Device           Boot  Start      End  Sectors  Size Id Type
rpi_image.img1          8192   532479   524288  256M  c W95 FAT32 (LBA)
rpi_image.img2        532480 11790208 11257729  5.4G 83 Linux

Copy the Start value for the linux one (532480, it may be a different value for you!!!).

Imagine the docker image is 1G bigger than what you read below the Size column. Let’s add 1G to our RPI image file.

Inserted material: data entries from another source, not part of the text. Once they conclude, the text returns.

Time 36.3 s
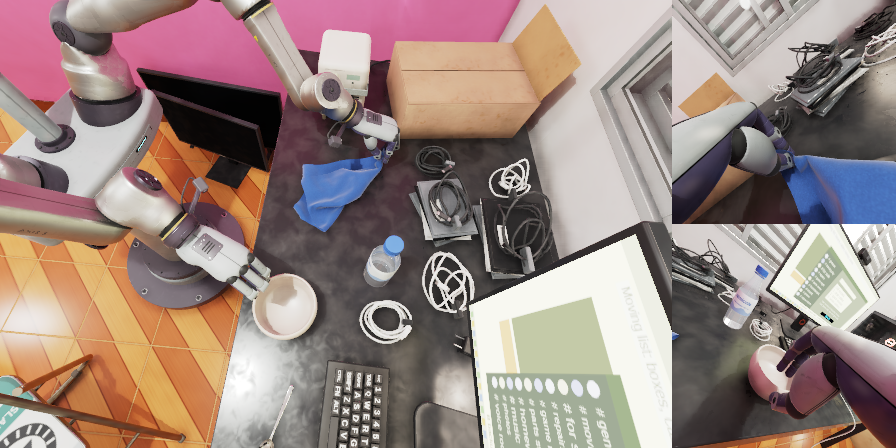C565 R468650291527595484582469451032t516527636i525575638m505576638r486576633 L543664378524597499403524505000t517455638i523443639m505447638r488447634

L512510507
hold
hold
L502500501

$ truncate -s +1G rpi_image.img

The next command will edit the partition table:

$ fdisk rpi_image.img

Delete the Linux partition (d), remember, it was the second (2). Create a new partition (n). Select primary (p). Partition number is 2. Pass the number copied at the beginning for the First Sector (532480). Accept the default value for the last sector. Don’t remove the signature, answer N! Print to confirm (p). Save it (w).

All the stuff above was only to resize the partition, the filesystem hasn’t changed yet. Check for the next available loop:

$ losetup -f

The output depends on each computer, so I will pretend it was /dev/loop46. Remember the number we copied some lines ago (532480), it will be multiplied by 512 resulting in 532480*512:

$ sudo losetup -o $((532480*512)) /dev/loop46 rpi_image.img
$ sudo e2fsck -f /dev/loop46
$ sudo resize2fs /dev/loop46
$ sudo losetup -d /dev/loop46

Done! Finally our RPI image has a rootfs partition that is big enough to receive the extra payload generate while using docker. One thing about mounting image files is that they by default are read-only unless you copy them to an external device like a SD card. So, remember the 532480*512? It will be used again to mount the rootfs partition as read and write.

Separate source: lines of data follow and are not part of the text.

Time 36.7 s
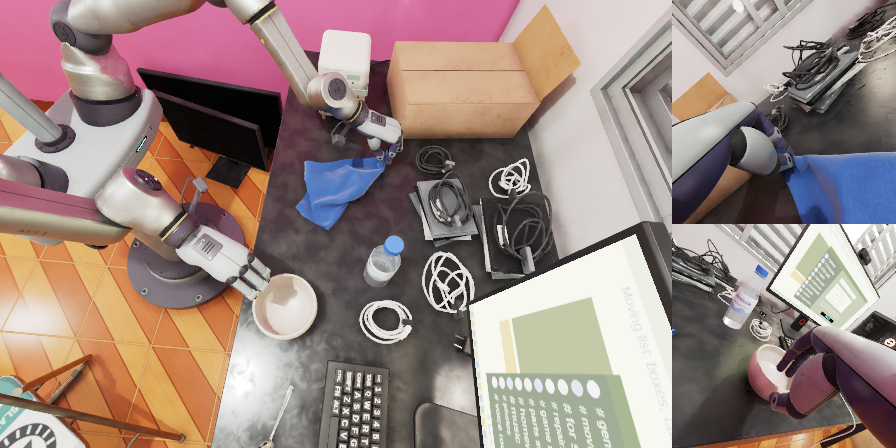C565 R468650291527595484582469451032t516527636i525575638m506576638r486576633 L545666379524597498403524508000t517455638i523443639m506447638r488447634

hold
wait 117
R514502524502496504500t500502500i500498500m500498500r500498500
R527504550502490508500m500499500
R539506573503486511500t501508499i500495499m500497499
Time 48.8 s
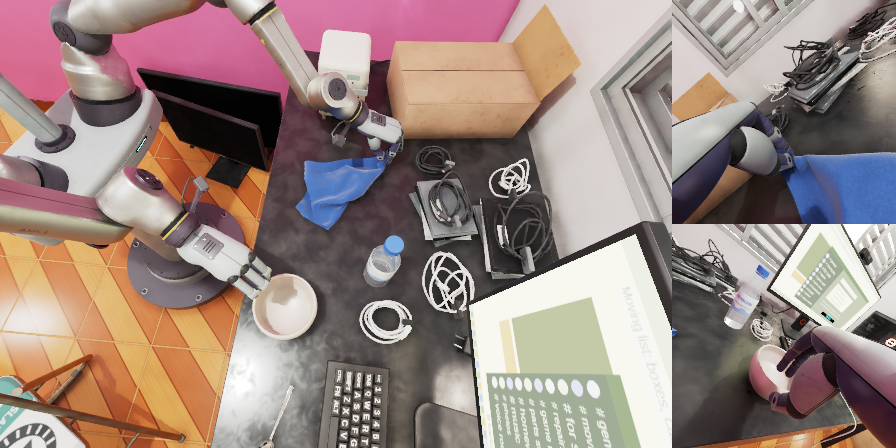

$ sudo mount -o loop,rw,sync,offset=$((532480*512)) rpi_image.img /mnt/
$ cd /mnt
$ docker run --rm -v $(pwd):/data -it -e QEMU_CPU=arm1176 ricardodeazambuja/pizero:aiy bash

Inside the docker container:

# sudo rsync -aAXv / --exclude={"/dev/*","/proc/*","/sys/*","/tmp/*","/run/*","/mnt/*","/media/*","/lost+found","/data/*"} /data

If you want to test the command above (I had to delete a space using it on raspios-buster…):

# sudo rsync --dry-run -aAXv / --exclude={"/dev/*","/proc/*","/sys/*","/tmp/*","/run/*","/mnt/*","/media/*","/lost+found","/data/*"} /data

The command above will sync the changes back to the original RPI image (I learned about all those options here). It worked with everything I tested, but it may not work with something else… Close the container (ctrl+d) and:

$ cd ~
$ sudo umount /mnt

Write the RPI image back to the SD card (remember to check using lsblk if the of= is pointing to the SD card or it will destroy something else):

$ sudo dd if=rpi_image.img of=/dev/sdb bs=1M status=progress oflag=dsync

Probably it is better to use the Raspberry Pi Imager instead of dd, just to be safe.

And that’s it! I hope everything worked as expect and now you have your super-duper-new Raspberry Pi image :)

UPDATE (08/04/2021):
If you think your disk image is too big, it may be insteresting to give PiShrink a try.

UPDATE (28/05/2021):
I’m always searching for the steps on how to reset a user password WITHOUT having to boot into the system. This solution allows you to reset the password directly in the sdcard (you need to do it from another a system, it could be a VM, running linux). It’s quite handy when you are working with headless Raspberry Pis.

UPDATE (04/02/2023):
To allow us to specify the platform (at least my tests with import failed), we need to create a file called Dockerfile with the content below:

FROM scratch
ADD raspbian_aiy.tar /
CMD ["bash"]

After that, we will enable the execution in a different way:

docker run --rm --privileged multiarch/qemu-user-static --reset -p yes

And let’s create the image using buildx:

docker buildx build --platform linux/arm/v6 -t ricardodeazambuja/pizero:aiy  .

Since we are using armv6 it’s necessary to specify the -e QEMU_CPU=arm1176:

docker run --rm -it --platform linux/arm/v6 -e QEMU_CPU=arm1176 ricardodeazambuja/pizero:aiy uname -m

Other platforms (e.g. --platform linux/arm64 or --platform linux/arm/v7) it’s not necessary to set the env variable QEMU_CPU.

One extra note here: while compiling software using docker you may get errors related to some automatic detection of the host cpu (see this discussion for more details). In the specific case of OpenCV, I had to modify some tests inside cmake/checks/ (E.g. cpu_neon.cpp and cpu_fp16.cpp).